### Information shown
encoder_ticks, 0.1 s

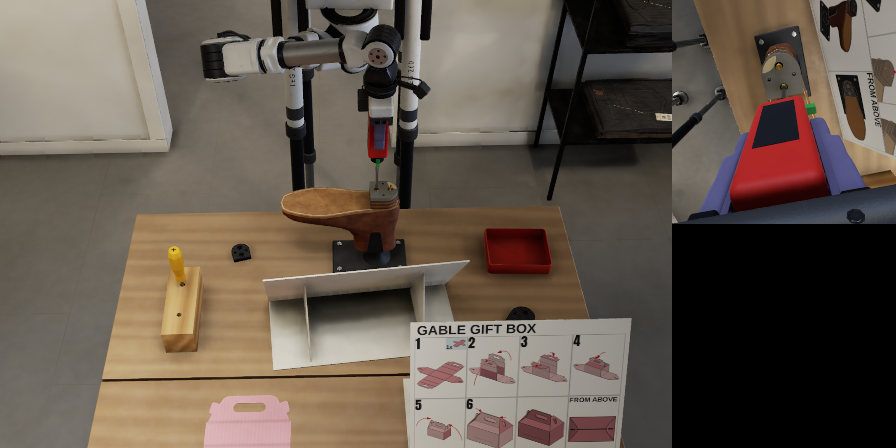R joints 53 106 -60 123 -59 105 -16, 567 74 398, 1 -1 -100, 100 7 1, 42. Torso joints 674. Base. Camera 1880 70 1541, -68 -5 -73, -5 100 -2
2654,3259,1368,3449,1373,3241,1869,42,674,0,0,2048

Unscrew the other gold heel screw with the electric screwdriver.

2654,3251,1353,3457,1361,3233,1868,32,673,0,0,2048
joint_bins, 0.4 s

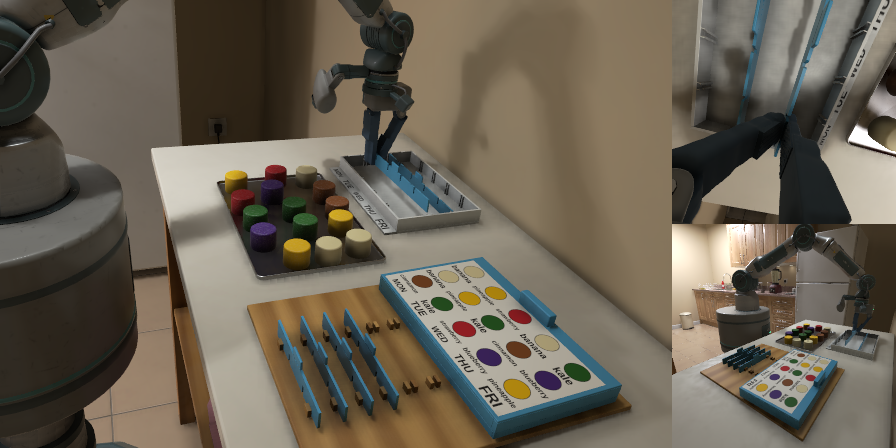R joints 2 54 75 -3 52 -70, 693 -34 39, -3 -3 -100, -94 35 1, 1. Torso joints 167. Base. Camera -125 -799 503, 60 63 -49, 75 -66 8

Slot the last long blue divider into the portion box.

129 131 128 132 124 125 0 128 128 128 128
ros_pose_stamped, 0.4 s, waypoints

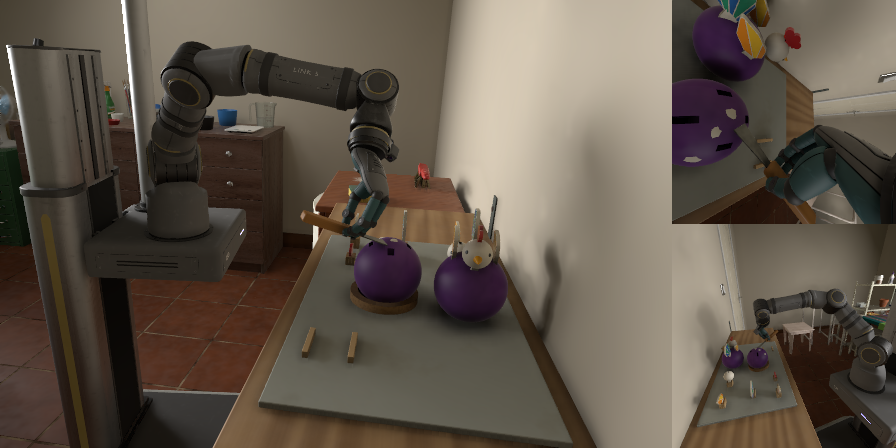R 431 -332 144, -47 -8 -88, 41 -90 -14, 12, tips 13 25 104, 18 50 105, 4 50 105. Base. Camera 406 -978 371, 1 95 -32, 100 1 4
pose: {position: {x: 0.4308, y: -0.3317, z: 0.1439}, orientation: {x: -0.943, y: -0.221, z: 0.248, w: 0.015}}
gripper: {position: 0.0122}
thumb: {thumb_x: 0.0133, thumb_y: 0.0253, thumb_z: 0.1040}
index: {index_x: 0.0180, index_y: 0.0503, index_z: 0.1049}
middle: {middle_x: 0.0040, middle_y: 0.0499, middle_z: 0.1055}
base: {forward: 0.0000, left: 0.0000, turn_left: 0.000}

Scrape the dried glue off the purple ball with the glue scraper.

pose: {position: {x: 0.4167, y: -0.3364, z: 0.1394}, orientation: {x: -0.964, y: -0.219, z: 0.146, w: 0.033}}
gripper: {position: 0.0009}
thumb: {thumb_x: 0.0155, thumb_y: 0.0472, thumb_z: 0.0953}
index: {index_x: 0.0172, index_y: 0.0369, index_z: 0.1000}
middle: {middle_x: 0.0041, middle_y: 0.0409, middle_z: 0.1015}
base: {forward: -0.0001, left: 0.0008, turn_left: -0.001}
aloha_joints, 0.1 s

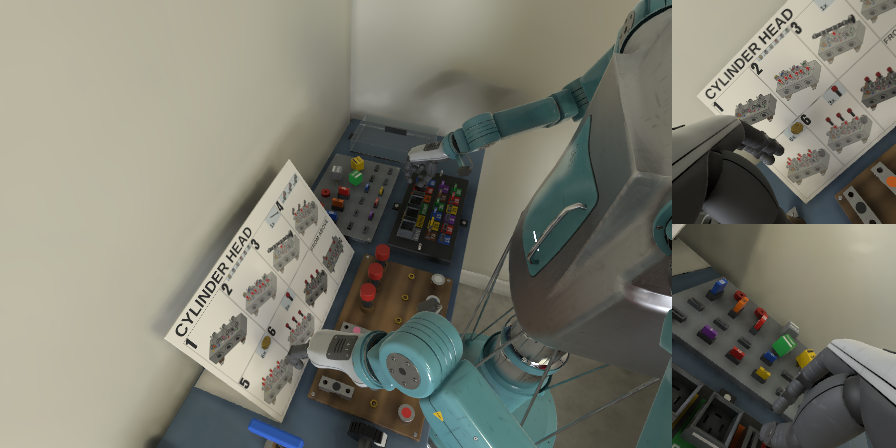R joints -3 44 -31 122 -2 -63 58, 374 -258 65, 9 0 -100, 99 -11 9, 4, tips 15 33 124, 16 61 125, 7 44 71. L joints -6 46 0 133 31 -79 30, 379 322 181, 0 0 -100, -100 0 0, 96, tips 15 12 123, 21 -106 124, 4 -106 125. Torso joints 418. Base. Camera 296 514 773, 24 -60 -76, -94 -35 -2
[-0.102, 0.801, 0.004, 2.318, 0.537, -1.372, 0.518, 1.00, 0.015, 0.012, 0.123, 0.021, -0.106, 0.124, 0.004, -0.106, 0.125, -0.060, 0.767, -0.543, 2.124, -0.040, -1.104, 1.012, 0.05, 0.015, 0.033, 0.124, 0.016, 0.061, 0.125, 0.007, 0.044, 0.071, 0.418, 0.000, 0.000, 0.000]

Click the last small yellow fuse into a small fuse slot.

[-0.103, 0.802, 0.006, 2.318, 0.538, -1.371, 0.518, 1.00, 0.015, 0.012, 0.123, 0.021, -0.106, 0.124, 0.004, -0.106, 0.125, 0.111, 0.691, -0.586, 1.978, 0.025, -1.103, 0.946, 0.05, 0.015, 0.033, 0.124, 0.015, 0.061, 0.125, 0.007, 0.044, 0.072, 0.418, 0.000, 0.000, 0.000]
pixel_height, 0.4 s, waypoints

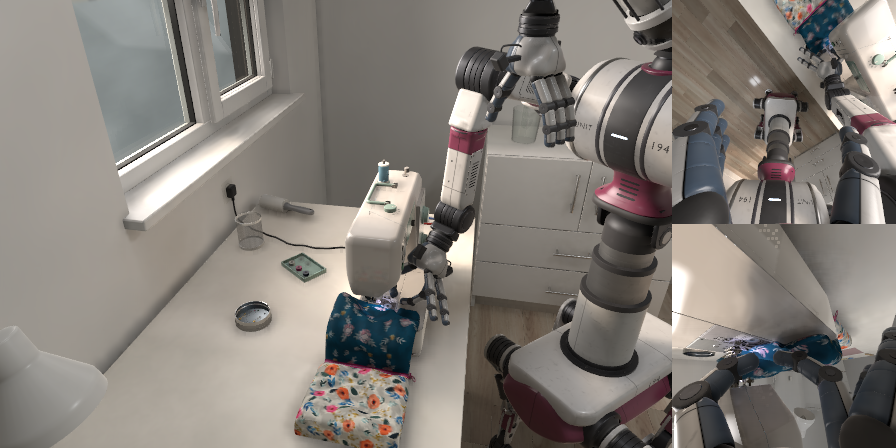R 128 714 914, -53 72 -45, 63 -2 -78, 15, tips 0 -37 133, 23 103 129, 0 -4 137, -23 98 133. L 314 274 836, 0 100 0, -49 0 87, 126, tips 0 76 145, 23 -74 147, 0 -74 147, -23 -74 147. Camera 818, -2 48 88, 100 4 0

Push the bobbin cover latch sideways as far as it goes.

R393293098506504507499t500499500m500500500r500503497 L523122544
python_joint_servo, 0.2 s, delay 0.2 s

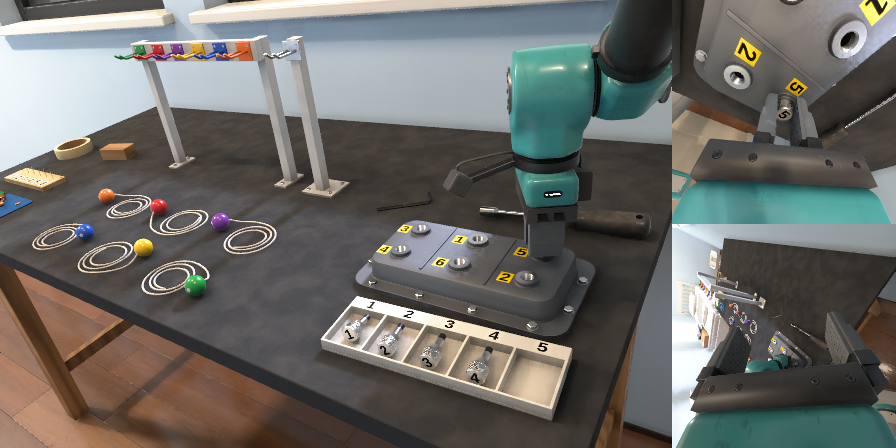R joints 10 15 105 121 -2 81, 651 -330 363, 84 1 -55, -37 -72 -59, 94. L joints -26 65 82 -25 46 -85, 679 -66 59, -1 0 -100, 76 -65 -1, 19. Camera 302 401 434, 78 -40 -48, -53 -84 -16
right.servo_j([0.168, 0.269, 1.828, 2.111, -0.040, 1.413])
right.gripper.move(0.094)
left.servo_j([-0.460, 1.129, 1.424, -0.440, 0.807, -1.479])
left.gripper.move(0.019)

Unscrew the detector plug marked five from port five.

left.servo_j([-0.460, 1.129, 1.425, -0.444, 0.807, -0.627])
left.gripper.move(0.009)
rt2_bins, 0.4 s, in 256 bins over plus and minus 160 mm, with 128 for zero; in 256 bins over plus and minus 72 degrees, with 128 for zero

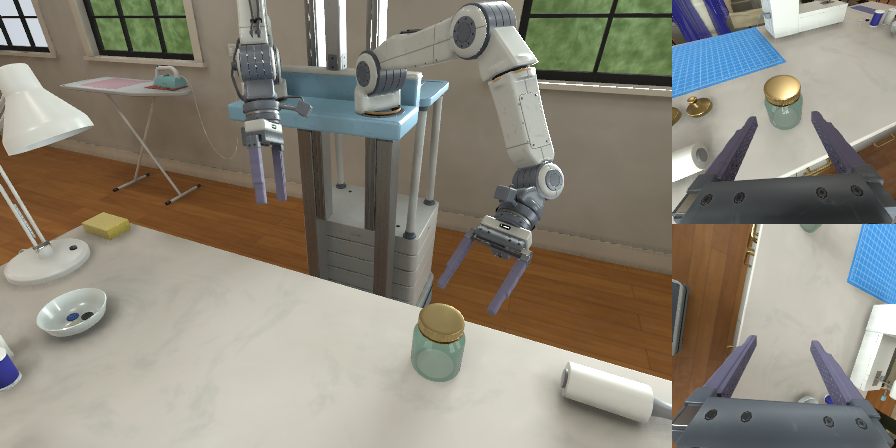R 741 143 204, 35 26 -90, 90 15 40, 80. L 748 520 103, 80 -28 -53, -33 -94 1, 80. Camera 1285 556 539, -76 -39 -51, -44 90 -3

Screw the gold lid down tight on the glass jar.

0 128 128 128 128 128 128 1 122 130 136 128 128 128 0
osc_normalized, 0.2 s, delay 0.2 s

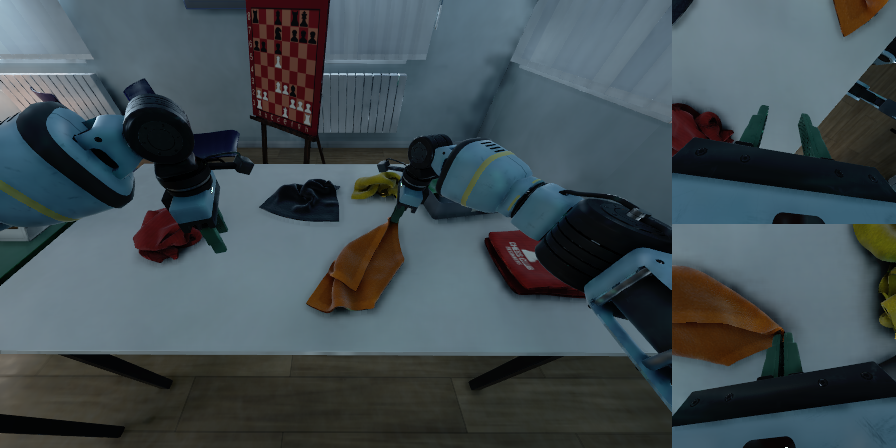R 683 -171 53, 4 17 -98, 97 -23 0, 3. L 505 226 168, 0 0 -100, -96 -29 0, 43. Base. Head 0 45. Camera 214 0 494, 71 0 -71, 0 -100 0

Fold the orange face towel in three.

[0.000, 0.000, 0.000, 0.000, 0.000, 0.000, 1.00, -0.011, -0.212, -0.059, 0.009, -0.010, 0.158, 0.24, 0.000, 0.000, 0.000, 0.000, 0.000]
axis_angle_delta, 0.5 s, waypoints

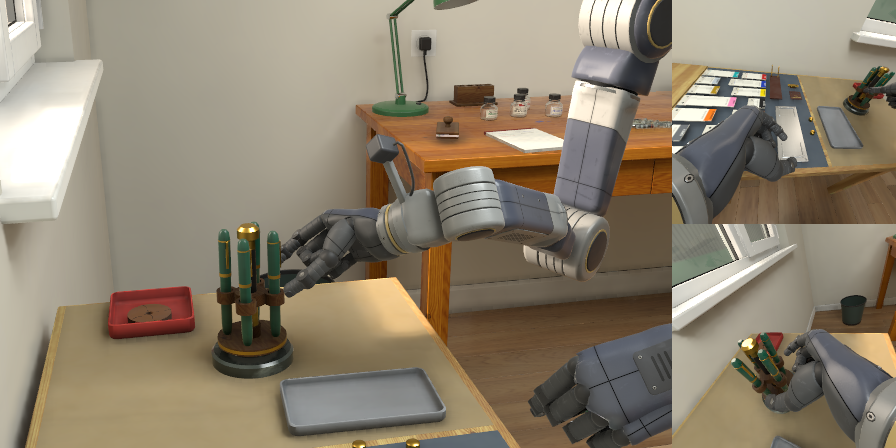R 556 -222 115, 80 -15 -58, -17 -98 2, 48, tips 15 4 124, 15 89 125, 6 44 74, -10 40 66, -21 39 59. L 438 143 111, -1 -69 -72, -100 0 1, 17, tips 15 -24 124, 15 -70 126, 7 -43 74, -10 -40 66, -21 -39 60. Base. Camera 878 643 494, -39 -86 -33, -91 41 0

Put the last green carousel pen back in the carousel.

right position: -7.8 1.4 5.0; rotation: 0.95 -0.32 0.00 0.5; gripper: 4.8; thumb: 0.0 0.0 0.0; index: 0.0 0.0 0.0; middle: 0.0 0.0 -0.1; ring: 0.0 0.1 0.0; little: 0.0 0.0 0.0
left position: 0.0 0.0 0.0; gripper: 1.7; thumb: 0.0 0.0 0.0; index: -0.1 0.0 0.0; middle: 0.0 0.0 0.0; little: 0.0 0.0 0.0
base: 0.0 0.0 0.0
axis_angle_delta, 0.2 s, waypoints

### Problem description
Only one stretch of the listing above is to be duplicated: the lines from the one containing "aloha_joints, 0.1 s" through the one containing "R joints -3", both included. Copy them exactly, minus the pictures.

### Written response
aloha_joints, 0.1 s

R joints -3 44 -31 122 -2 -63 58, 374 -258 65, 9 0 -100, 99 -11 9, 4, tips 15 33 124, 16 61 125, 7 44 71. L joints -6 46 0 133 31 -79 30, 379 322 181, 0 0 -100, -100 0 0, 96, tips 15 12 123, 21 -106 124, 4 -106 125. Torso joints 418. Base. Camera 296 514 773, 24 -60 -76, -94 -35 -2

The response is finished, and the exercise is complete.